To avoid unpleasant shoe-store confrontations with guys his same size, Green decided to organize the city’s sneakerheads last November. Their first summit was at BBlaze Clothing, a boutique on 39th Street. There, men’s buyer Clint Miller, size 12, has been courting the shoe-freak contingent in an effort to compete against Art Official (which carries Nike SBs and Bathing Ape, a Japanese Nike spoof with a lightning bolt and a star instead of a swoosh) and Harold Pener’s (which carries Nike retros).

Miller’s personal collection once peaked at 300 pairs, but over the years, he sometimes had to auction off shoes to pay bills. He now has about 60 pairs and is “replenishing.”

“There’s an underlying need to be unique and expressive, and I think that’s a way to do it — with your shoes,” Miller says. “It’s about respectful one-upmanship and overall bragging rights that’s not for the general public.”

BBlaze plans to be the first metro shop to take advantage of the burgeoning customization trend. Both Nike and Reebok offer made-to-order shoes on their Web sites, but on June 9, the shop will put on Clothing as Canvas, featuring an array of designer pants, jackets and shoes modified by area artists. The show’s sneaker scribes include Sike Style and recent Kansas City Art Institute grad Hector Serna Jr. , who goes by the brush handle Blunt Naked.

Serna put Kansas City on the sneaker-decorating map about a year ago, when his pair of leather Converse high tops painted with musical imagery (a mix tape and an MC on his mic) and sporting speaker-wire laces made the top 100 best customizations in the Sneaker Freaker Book, the shoe industry’s underground almanac of cool. Two other Art Institute grads, Dennis Doty and Rigo Martinez, also beat hundreds of contributors in the international contest.

“You always want to have that one-of-a-kind pair,” says Serna (not a size 12). “The idea of building things is what I’m really interested in. To me, they’re small sculptures.”

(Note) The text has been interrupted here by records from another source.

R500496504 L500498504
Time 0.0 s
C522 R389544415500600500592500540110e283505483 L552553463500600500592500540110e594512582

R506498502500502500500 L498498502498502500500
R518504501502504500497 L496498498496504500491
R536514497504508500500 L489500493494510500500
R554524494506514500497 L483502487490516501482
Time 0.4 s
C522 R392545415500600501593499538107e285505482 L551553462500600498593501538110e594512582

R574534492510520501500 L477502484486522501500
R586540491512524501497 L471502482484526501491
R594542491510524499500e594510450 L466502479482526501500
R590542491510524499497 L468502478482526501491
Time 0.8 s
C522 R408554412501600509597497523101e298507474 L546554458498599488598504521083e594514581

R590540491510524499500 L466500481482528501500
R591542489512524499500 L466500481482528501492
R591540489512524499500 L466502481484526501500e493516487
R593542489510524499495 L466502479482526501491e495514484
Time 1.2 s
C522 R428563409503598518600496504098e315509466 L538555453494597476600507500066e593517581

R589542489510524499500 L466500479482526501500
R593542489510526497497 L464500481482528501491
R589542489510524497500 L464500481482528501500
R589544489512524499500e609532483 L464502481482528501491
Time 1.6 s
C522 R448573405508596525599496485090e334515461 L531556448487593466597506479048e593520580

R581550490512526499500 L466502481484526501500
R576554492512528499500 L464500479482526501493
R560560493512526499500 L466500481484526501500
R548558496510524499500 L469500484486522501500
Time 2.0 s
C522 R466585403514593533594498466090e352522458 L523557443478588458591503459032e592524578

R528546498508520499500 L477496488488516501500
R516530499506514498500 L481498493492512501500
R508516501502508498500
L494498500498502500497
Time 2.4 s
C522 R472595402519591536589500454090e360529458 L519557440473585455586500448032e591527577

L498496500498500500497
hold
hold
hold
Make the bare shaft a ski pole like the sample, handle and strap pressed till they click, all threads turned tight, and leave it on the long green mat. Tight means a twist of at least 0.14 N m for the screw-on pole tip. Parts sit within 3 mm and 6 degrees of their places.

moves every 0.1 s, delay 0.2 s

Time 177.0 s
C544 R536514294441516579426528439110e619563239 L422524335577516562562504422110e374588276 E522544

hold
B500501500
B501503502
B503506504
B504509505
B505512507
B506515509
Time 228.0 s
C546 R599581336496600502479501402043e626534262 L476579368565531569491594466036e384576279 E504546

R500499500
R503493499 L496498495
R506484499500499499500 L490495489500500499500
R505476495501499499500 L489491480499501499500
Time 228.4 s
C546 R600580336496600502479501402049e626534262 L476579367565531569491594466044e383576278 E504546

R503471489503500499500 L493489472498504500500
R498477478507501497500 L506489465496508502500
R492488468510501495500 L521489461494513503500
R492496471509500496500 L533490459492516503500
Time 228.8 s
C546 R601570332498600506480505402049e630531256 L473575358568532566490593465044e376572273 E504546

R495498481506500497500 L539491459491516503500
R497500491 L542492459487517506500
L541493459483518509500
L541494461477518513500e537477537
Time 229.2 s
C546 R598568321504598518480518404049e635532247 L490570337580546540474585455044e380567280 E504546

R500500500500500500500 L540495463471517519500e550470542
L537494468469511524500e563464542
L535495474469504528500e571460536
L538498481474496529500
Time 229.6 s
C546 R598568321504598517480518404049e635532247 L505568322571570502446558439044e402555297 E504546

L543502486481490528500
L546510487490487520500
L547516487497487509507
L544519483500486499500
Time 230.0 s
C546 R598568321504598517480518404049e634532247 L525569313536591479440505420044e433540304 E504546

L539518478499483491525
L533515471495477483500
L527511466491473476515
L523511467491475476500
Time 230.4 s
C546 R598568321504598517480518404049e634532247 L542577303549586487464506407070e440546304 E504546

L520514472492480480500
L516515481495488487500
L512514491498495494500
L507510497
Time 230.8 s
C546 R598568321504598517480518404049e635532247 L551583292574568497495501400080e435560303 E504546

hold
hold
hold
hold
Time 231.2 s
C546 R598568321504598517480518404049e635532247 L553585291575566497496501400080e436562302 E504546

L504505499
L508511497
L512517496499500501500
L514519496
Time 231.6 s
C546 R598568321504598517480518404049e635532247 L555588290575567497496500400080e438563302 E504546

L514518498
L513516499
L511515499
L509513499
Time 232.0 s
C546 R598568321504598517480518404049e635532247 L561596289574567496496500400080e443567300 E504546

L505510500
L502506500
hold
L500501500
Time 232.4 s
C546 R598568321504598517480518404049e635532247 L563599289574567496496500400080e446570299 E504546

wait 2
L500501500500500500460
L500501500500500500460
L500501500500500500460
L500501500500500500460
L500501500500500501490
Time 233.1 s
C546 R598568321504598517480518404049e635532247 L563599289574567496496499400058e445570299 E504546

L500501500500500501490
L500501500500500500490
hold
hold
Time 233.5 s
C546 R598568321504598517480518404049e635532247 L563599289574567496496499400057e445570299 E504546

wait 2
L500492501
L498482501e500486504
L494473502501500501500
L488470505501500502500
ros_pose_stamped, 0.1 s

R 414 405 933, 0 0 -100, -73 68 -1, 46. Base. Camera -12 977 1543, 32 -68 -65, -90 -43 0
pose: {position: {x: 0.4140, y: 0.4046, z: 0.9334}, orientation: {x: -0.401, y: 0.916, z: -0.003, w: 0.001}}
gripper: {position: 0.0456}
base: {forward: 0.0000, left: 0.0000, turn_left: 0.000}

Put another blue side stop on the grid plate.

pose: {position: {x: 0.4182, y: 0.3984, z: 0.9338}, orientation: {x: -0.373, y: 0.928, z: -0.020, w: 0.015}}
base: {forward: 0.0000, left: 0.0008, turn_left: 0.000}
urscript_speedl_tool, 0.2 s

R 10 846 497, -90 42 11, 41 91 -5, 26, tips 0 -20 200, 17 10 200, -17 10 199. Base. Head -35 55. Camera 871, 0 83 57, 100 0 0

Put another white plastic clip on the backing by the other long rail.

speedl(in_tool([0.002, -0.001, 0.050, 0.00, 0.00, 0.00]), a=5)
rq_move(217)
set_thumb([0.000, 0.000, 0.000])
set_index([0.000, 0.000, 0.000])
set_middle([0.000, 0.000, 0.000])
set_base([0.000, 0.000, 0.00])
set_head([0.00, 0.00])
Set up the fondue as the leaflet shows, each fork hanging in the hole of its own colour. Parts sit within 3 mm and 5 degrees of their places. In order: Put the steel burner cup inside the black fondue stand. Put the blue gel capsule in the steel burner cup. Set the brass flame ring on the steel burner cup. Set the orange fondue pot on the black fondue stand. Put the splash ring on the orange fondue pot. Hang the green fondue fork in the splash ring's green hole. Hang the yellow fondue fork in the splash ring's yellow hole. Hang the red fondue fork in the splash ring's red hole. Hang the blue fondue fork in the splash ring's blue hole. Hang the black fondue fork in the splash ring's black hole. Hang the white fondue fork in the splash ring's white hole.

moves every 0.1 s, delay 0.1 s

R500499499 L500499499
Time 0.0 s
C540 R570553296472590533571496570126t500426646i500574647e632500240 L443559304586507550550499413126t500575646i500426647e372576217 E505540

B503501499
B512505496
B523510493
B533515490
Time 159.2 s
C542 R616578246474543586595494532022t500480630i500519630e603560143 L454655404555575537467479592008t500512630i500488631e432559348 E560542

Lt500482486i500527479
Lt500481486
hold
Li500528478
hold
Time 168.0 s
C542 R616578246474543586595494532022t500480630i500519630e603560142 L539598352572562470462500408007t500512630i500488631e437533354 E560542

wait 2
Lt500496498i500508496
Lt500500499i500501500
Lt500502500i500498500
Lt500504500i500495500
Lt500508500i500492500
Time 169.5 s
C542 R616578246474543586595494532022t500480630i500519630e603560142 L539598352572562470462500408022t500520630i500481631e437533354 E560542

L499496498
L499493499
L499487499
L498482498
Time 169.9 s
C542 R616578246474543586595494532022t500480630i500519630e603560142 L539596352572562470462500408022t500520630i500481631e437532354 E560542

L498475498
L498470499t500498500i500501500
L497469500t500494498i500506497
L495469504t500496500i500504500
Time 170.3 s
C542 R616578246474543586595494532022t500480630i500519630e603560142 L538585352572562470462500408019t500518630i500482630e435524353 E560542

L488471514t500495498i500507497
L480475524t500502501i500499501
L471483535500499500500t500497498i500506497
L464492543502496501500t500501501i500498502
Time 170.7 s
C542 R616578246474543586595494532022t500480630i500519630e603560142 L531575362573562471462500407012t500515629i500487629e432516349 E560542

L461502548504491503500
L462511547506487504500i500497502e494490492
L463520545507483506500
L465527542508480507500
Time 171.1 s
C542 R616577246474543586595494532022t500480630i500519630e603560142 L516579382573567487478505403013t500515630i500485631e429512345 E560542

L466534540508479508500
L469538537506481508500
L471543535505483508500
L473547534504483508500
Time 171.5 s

Serna, who sometimes works in the shoe department at Urban Outfitters, tells this sartorial sirloin that he might turn his sneaker-sculptin’ into a side biz. In May, Green asked him to convert a pair of all-white Nike Delta Force low tops into a Neapolitanlike pink-brown-and-white summer shoe. Ooh la la!

“They turned out really good,” Green says. “I’m really happy with them.”

Meanwhile, Green’s entrepreneurial instincts aren’t standing still. He has created necklaces using small silver Nike Dunk trinkets — with exchangeable colored shoelaces — and has already unloaded 10 of them for $200 apiece on eBay. In July, he heads to Atlanta for a music production internship at So So Def. After that, he plans to enroll at Morehouse College, where he hopes to sell or trade his Dunk necklaces for more shoes. “College is a real broke time in life, so they tell me, so I gotta keep my sneaker game up,” he says.

Since January, he has unloaded a dozen pairs for more than $2,000 to help cover tuition. Now, that’s what the Strip calls thinkin’ on yer feet.